Vaccine and Drug Evaluation Centre, University of Manitoba, Winnipeg, Manitoba, Canada.
School of Health Information Science, University of Victoria, British Columbia, Canada.
Cancer Med. 2019 Sep;8(11):5367-5372. doi: 10.1002/cam4.2412. Epub 2019 Jul 16.
Several epidemiological studies have found an association between maternal antibiotics use during pregnancy and increased risk of certain cancer types, although conclusions differ between studies. We examined this association in a cohort study including 262 116 mother-child pairs of Manitoba births between 1996 and 2013. Maternal antibiotics use during prepregnancy (6 months prior to pregnancy) and pregnancy periods was assessed. Children's cancer incidence was tracked up to the end of the follow-up period (December 2015). We calculated incidence rate and used Cox regression to estimate adjusted hazard ratios (HRs). Antibiotics use during pregnancy was not associated with overall cancer (HR = 1.1, 95% confidence interval 0.9-1.4), leukemias (1.3, 0.9-1.8), or acute lymphocytic leukemia (1.1, 0.7-1.6). The association between antibiotics use and overall cancer risk differed by trimester: 1.5 (1.1-1.9) in the first, 0.8 (0.6-1.0) in the second, and 1.1 (0.8-1.5) in the third trimester. Further research is necessary to confirm the association between first-trimester exposure and cancer risk after a better controlling of confounding factors.

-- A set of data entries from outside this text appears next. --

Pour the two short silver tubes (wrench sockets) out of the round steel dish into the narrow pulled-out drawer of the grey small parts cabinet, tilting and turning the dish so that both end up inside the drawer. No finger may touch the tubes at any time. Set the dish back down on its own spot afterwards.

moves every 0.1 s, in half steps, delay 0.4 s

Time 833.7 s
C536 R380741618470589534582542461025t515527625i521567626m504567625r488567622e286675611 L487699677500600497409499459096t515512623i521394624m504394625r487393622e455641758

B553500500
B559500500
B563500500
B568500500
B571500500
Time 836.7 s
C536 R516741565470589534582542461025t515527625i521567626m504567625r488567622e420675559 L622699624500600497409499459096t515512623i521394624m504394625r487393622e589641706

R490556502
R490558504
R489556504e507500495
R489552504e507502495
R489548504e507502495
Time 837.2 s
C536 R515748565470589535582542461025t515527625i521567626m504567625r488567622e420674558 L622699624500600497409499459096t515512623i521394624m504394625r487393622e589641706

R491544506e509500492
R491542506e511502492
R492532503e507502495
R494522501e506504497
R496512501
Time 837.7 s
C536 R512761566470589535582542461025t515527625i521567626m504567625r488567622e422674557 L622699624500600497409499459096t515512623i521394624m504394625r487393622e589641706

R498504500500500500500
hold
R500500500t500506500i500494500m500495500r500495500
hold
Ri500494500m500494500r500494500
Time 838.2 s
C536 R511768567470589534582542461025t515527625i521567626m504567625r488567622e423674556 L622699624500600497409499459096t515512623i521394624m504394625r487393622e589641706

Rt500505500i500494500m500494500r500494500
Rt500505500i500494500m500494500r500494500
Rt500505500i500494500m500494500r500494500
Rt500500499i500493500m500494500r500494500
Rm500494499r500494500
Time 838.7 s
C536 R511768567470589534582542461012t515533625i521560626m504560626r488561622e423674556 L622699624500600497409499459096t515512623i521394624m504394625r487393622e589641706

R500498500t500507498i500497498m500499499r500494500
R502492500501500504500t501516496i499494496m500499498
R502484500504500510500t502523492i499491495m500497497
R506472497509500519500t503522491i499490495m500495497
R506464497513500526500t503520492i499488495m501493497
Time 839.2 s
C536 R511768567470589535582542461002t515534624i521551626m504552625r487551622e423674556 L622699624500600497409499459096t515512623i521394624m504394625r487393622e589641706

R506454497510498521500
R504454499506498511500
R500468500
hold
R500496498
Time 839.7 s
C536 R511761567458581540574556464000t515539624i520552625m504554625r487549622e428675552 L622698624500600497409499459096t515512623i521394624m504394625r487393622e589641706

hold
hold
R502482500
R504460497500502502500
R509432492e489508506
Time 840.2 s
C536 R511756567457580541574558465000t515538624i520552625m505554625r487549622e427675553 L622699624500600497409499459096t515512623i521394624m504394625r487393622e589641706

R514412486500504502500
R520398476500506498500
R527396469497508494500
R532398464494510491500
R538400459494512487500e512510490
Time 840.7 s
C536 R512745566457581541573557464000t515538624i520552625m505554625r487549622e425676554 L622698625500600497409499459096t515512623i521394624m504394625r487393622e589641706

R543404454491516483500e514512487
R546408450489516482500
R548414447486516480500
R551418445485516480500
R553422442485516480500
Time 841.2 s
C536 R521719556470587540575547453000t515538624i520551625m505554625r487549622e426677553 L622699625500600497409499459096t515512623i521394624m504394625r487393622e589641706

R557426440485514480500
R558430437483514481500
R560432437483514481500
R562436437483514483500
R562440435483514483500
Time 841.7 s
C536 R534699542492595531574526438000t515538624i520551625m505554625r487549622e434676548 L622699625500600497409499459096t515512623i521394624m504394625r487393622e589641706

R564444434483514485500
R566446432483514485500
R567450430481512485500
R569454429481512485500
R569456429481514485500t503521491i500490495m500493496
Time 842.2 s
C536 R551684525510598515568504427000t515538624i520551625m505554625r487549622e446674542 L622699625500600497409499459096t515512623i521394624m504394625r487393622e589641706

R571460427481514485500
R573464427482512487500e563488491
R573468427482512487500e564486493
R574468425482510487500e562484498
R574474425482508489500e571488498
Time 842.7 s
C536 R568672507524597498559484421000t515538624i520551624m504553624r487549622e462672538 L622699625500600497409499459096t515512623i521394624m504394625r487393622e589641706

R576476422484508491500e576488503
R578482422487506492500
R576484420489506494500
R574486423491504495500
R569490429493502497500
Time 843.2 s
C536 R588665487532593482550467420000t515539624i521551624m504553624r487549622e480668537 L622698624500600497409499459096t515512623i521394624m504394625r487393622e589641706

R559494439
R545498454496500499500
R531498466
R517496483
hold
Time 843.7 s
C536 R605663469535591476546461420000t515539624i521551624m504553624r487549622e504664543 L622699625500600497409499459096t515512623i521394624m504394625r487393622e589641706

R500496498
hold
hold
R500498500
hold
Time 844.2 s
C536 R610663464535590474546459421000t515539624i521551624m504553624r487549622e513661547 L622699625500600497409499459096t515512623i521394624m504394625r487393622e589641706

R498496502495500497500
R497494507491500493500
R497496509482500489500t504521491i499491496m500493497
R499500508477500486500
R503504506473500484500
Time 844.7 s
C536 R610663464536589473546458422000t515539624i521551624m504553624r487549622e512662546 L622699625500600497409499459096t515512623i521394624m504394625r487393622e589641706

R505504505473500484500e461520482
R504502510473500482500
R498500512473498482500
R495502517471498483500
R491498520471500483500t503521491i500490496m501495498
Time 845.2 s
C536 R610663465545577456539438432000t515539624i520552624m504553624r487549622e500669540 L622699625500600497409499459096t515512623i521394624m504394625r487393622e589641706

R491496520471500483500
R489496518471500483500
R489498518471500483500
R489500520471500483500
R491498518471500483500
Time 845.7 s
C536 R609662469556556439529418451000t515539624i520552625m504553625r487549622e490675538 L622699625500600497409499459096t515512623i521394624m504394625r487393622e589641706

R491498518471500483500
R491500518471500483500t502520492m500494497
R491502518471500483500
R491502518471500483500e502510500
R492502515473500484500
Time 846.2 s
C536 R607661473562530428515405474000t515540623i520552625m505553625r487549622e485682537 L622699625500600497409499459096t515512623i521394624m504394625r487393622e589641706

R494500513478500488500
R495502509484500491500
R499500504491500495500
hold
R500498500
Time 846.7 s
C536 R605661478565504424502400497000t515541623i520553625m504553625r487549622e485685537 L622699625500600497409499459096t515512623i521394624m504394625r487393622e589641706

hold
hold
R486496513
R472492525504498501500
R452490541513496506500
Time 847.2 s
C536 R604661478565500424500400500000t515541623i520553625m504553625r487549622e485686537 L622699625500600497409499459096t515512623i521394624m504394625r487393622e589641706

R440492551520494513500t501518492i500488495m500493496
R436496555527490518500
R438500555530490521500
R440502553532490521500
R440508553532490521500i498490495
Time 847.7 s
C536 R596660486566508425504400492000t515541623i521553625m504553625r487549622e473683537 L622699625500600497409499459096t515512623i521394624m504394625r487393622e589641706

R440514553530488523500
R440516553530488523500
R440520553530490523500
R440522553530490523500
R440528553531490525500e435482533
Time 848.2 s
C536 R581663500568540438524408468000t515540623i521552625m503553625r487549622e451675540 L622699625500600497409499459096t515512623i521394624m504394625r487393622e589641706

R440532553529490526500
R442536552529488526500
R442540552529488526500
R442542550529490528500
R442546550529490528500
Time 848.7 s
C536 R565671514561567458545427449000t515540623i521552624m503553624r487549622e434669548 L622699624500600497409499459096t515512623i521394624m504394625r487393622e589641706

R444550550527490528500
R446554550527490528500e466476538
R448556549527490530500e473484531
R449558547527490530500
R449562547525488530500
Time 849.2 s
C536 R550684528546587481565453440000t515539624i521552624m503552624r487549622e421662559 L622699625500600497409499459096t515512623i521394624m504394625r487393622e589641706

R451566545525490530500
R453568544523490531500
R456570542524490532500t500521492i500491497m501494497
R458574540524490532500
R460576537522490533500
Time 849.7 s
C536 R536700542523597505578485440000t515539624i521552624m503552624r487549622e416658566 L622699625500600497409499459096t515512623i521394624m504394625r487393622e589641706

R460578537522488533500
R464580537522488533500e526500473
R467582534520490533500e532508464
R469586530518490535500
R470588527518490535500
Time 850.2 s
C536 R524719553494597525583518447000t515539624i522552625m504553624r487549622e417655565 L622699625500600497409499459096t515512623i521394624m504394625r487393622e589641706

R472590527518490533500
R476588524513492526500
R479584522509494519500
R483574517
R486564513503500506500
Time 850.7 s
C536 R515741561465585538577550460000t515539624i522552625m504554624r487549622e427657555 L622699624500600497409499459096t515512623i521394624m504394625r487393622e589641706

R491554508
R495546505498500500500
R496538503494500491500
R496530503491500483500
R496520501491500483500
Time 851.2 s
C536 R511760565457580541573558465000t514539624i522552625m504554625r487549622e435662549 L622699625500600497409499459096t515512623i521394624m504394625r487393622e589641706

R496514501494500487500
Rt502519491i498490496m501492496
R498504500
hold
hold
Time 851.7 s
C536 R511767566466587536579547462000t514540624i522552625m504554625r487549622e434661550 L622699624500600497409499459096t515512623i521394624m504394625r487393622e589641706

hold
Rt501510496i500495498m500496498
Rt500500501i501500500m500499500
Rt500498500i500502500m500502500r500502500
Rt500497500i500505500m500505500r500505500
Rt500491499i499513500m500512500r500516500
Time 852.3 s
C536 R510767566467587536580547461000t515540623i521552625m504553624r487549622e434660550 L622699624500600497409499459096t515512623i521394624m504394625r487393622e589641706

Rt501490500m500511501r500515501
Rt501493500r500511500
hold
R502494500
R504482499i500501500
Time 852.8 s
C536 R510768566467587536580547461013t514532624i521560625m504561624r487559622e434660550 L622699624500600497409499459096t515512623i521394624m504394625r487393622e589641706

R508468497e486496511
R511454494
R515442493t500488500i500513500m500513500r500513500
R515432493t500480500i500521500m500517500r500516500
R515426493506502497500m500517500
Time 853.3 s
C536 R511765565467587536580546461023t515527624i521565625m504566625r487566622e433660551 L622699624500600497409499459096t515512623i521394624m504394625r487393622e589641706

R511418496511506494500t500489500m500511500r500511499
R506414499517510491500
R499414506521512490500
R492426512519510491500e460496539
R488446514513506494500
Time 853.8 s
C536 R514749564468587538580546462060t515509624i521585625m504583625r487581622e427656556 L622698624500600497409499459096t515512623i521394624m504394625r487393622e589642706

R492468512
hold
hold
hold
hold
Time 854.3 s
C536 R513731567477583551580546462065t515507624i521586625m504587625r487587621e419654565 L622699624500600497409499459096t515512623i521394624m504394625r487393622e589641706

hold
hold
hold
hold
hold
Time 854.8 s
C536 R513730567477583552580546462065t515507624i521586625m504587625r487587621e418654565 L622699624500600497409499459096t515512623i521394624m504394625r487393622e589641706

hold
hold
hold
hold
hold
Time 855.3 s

一些流行病学研究发现,母亲在怀孕期间使用抗生素与某些癌症类型的风险增加之间存在关联,但不同研究的结论存在差异。我们在一项队列研究中检验了这种关联,该研究纳入了 1996 年至 2013 年间曼尼托巴省出生的 262116 对母婴对。评估了母亲在怀孕前(怀孕前 6 个月)和怀孕期间使用抗生素的情况。追踪儿童癌症的发病情况,直至随访期结束(2015 年 12 月)。我们计算了发病率,并使用 Cox 回归估计了调整后的危险比(HR)。怀孕期间使用抗生素与总体癌症(HR=1.1,95%置信区间 0.9-1.4)、白血病(1.3,0.9-1.8)或急性淋巴细胞白血病(1.1,0.7-1.6)无关。抗生素使用与总体癌症风险之间的关联因孕期时间而异:第一孕期为 1.5(1.1-1.9),第二孕期为 0.8(0.6-1.0),第三孕期为 1.1(0.8-1.5)。需要进一步的研究来确认第一孕期暴露与癌症风险之间的关联,需要更好地控制混杂因素。